Una versión bastante increíble dice que Sarmiento dijo al morir: “Siento que el frío del bronce invade mis pies”. Más allá de lo difícil que resulta imaginarse a una persona que dice eso y, a la vez, muere, la frase admite ser leída, no como el presagio de la gloria, sino como el anuncio de una condena. Cubrir a un hombre con bronce, transformarlo en un héroe, es prepararlo para que su vida sea completamente ignorada. Supone la intención de ocultar sus contradicciones, sus bajezas o sus temores. Algunos de nuestros héroes nacionales están bien protegidos tras ese bronce. Otros, como San Martín, como Belgrano, como Moreno, como Alberdi, no lo necesitan. Hace 157 años moría una persona que volvió a la tierra en que había nacido para jugarse la vida en campos de batalla –porque antes los generales iban a la guerra–, una persona que, en Chacabuco, bajó de la montaña y venció a un ejército tras haber cruzado Los Andes en 15 días ¿A alguien le importa si fue en burro o en un caballo blanco?
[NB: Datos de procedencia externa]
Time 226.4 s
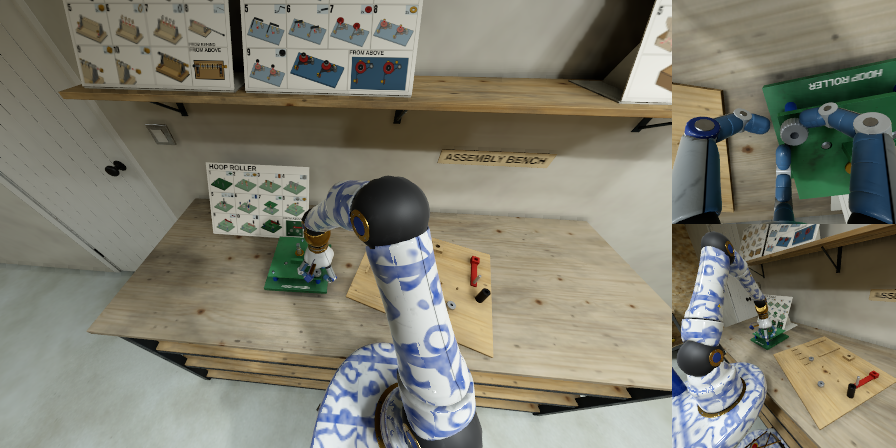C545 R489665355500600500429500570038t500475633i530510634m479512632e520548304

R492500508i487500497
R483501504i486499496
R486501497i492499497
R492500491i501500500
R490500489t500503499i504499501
Una persona que en esa campaña luchó no sólo contra un poder imperialista, sino también contra quienes debían apoyarlo y no lo hicieron, que cuando decía patria decía también Chile y decía en fin –como Bolívar, como Martí– América. Cumplida su misión prescindió de los reconocimientos. ¿Cuánto pesan esos hechos al lado del debate alrededor del sable corvo que legó a Rosas? Su compromiso con la causa revolucionaria resiste perfectamente que la tradición escolar haya puesto un caballo blanco donde había un burro. Su compromiso llama al compromiso, llama a pensar qué otras revoluciones nos están faltando. Hay héroes que pueden volverse peligrosamente actuales. Salvo, claro, que los cubramos de bronce.